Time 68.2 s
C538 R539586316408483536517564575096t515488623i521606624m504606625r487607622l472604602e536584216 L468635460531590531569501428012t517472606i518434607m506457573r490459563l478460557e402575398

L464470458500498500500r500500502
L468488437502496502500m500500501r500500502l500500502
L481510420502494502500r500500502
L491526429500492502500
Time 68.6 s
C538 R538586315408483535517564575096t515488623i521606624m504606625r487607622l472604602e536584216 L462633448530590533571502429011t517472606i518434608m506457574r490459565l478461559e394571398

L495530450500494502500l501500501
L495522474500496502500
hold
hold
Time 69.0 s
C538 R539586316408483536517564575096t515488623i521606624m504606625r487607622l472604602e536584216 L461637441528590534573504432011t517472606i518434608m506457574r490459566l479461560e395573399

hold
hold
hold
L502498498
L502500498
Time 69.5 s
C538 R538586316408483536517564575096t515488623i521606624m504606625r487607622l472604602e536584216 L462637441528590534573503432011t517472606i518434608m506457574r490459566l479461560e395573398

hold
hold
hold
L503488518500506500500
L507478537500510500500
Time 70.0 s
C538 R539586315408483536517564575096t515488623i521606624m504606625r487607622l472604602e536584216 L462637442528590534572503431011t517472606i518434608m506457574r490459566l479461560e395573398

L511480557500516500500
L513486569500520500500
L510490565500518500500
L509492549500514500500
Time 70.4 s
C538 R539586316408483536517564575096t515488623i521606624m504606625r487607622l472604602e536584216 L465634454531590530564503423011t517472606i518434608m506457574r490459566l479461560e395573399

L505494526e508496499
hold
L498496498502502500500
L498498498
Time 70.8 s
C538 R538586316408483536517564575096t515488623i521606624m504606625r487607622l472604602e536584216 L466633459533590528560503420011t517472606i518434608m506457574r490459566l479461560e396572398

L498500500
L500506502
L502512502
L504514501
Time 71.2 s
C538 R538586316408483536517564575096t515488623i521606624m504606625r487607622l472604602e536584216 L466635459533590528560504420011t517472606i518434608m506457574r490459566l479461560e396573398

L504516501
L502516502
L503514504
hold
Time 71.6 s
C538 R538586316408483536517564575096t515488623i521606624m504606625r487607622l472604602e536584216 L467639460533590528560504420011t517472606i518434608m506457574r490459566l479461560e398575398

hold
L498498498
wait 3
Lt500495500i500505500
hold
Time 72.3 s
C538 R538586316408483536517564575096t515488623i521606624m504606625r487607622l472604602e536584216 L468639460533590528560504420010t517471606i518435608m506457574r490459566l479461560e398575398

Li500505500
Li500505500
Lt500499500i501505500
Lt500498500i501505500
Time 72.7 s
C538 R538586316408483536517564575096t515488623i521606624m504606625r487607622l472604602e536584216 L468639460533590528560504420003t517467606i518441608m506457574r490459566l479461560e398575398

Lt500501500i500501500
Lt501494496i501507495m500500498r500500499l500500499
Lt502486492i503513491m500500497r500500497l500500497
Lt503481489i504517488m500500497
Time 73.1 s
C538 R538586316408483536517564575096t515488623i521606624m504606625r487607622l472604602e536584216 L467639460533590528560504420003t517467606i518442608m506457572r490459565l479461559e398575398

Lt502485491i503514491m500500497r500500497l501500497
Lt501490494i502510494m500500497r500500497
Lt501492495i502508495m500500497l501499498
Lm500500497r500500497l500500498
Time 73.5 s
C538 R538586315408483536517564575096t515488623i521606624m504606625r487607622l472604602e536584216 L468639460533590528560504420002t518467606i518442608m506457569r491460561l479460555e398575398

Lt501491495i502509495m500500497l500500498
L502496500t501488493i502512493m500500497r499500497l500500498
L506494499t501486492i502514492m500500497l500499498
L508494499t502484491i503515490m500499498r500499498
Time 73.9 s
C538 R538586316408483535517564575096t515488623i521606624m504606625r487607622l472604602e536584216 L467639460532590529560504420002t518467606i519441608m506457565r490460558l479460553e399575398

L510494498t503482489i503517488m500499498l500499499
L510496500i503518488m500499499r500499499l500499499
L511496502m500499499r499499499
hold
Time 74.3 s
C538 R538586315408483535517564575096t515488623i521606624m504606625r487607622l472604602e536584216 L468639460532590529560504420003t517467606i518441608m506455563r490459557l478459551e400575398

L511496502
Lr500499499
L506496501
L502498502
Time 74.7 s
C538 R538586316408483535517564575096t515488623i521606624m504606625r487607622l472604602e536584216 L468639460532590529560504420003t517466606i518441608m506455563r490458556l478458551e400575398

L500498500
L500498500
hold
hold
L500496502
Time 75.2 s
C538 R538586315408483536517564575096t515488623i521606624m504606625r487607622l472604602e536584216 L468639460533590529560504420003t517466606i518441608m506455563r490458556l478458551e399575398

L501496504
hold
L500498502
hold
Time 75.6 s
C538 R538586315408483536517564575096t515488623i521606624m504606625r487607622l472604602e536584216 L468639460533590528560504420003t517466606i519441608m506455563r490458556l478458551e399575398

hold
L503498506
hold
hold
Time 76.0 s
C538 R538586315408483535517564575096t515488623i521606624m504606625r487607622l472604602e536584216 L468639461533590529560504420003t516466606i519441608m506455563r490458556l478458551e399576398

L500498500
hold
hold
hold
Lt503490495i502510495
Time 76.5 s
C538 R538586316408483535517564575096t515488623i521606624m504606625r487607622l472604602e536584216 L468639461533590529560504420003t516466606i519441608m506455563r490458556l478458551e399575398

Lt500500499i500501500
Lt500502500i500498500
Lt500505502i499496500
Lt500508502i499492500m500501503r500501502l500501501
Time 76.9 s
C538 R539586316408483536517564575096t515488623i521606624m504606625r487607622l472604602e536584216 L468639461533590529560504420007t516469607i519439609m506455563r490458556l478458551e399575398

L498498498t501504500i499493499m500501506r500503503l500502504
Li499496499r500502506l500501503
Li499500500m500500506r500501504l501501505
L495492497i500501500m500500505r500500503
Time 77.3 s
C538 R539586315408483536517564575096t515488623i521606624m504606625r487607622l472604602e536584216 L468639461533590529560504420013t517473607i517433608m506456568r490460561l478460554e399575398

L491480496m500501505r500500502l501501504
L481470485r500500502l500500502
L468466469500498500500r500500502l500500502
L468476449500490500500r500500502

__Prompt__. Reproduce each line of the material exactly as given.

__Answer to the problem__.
Time 68.2 s
C538 R539586316408483536517564575096t515488623i521606624m504606625r487607622l472604602e536584216 L468635460531590531569501428012t517472606i518434607m506457573r490459563l478460557e402575398

L464470458500498500500r500500502
L468488437502496502500m500500501r500500502l500500502
L481510420502494502500r500500502
L491526429500492502500
Time 68.6 s
C538 R538586315408483535517564575096t515488623i521606624m504606625r487607622l472604602e536584216 L462633448530590533571502429011t517472606i518434608m506457574r490459565l478461559e394571398

L495530450500494502500l501500501
L495522474500496502500
hold
hold
Time 69.0 s
C538 R539586316408483536517564575096t515488623i521606624m504606625r487607622l472604602e536584216 L461637441528590534573504432011t517472606i518434608m506457574r490459566l479461560e395573399

hold
hold
hold
L502498498
L502500498
Time 69.5 s
C538 R538586316408483536517564575096t515488623i521606624m504606625r487607622l472604602e536584216 L462637441528590534573503432011t517472606i518434608m506457574r490459566l479461560e395573398

hold
hold
hold
L503488518500506500500
L507478537500510500500
Time 70.0 s
C538 R539586315408483536517564575096t515488623i521606624m504606625r487607622l472604602e536584216 L462637442528590534572503431011t517472606i518434608m506457574r490459566l479461560e395573398

L511480557500516500500
L513486569500520500500
L510490565500518500500
L509492549500514500500
Time 70.4 s
C538 R539586316408483536517564575096t515488623i521606624m504606625r487607622l472604602e536584216 L465634454531590530564503423011t517472606i518434608m506457574r490459566l479461560e395573399

L505494526e508496499
hold
L498496498502502500500
L498498498
Time 70.8 s
C538 R538586316408483536517564575096t515488623i521606624m504606625r487607622l472604602e536584216 L466633459533590528560503420011t517472606i518434608m506457574r490459566l479461560e396572398

L498500500
L500506502
L502512502
L504514501
Time 71.2 s
C538 R538586316408483536517564575096t515488623i521606624m504606625r487607622l472604602e536584216 L466635459533590528560504420011t517472606i518434608m506457574r490459566l479461560e396573398

L504516501
L502516502
L503514504
hold
Time 71.6 s
C538 R538586316408483536517564575096t515488623i521606624m504606625r487607622l472604602e536584216 L467639460533590528560504420011t517472606i518434608m506457574r490459566l479461560e398575398

hold
L498498498
wait 3
Lt500495500i500505500
hold
Time 72.3 s
C538 R538586316408483536517564575096t515488623i521606624m504606625r487607622l472604602e536584216 L468639460533590528560504420010t517471606i518435608m506457574r490459566l479461560e398575398

Li500505500
Li500505500
Lt500499500i501505500
Lt500498500i501505500
Time 72.7 s
C538 R538586316408483536517564575096t515488623i521606624m504606625r487607622l472604602e536584216 L468639460533590528560504420003t517467606i518441608m506457574r490459566l479461560e398575398

Lt500501500i500501500
Lt501494496i501507495m500500498r500500499l500500499
Lt502486492i503513491m500500497r500500497l500500497
Lt503481489i504517488m500500497
Time 73.1 s
C538 R538586316408483536517564575096t515488623i521606624m504606625r487607622l472604602e536584216 L467639460533590528560504420003t517467606i518442608m506457572r490459565l479461559e398575398

Lt502485491i503514491m500500497r500500497l501500497
Lt501490494i502510494m500500497r500500497
Lt501492495i502508495m500500497l501499498
Lm500500497r500500497l500500498
Time 73.5 s
C538 R538586315408483536517564575096t515488623i521606624m504606625r487607622l472604602e536584216 L468639460533590528560504420002t518467606i518442608m506457569r491460561l479460555e398575398

Lt501491495i502509495m500500497l500500498
L502496500t501488493i502512493m500500497r499500497l500500498
L506494499t501486492i502514492m500500497l500499498
L508494499t502484491i503515490m500499498r500499498
Time 73.9 s
C538 R538586316408483535517564575096t515488623i521606624m504606625r487607622l472604602e536584216 L467639460532590529560504420002t518467606i519441608m506457565r490460558l479460553e399575398

L510494498t503482489i503517488m500499498l500499499
L510496500i503518488m500499499r500499499l500499499
L511496502m500499499r499499499
hold
Time 74.3 s
C538 R538586315408483535517564575096t515488623i521606624m504606625r487607622l472604602e536584216 L468639460532590529560504420003t517467606i518441608m506455563r490459557l478459551e400575398

L511496502
Lr500499499
L506496501
L502498502
Time 74.7 s
C538 R538586316408483535517564575096t515488623i521606624m504606625r487607622l472604602e536584216 L468639460532590529560504420003t517466606i518441608m506455563r490458556l478458551e400575398

L500498500
L500498500
hold
hold
L500496502
Time 75.2 s
C538 R538586315408483536517564575096t515488623i521606624m504606625r487607622l472604602e536584216 L468639460533590529560504420003t517466606i518441608m506455563r490458556l478458551e399575398

L501496504
hold
L500498502
hold
Time 75.6 s
C538 R538586315408483536517564575096t515488623i521606624m504606625r487607622l472604602e536584216 L468639460533590528560504420003t517466606i519441608m506455563r490458556l478458551e399575398

hold
L503498506
hold
hold
Time 76.0 s
C538 R538586315408483535517564575096t515488623i521606624m504606625r487607622l472604602e536584216 L468639461533590529560504420003t516466606i519441608m506455563r490458556l478458551e399576398

L500498500
hold
hold
hold
Lt503490495i502510495
Time 76.5 s
C538 R538586316408483535517564575096t515488623i521606624m504606625r487607622l472604602e536584216 L468639461533590529560504420003t516466606i519441608m506455563r490458556l478458551e399575398

Lt500500499i500501500
Lt500502500i500498500
Lt500505502i499496500
Lt500508502i499492500m500501503r500501502l500501501
Time 76.9 s
C538 R539586316408483536517564575096t515488623i521606624m504606625r487607622l472604602e536584216 L468639461533590529560504420007t516469607i519439609m506455563r490458556l478458551e399575398

L498498498t501504500i499493499m500501506r500503503l500502504
Li499496499r500502506l500501503
Li499500500m500500506r500501504l501501505
L495492497i500501500m500500505r500500503
Time 77.3 s
C538 R539586315408483536517564575096t515488623i521606624m504606625r487607622l472604602e536584216 L468639461533590529560504420013t517473607i517433608m506456568r490460561l478460554e399575398

L491480496m500501505r500500502l501501504
L481470485r500500502l500500502
L468466469500498500500r500500502l500500502
L468476449500490500500r500500502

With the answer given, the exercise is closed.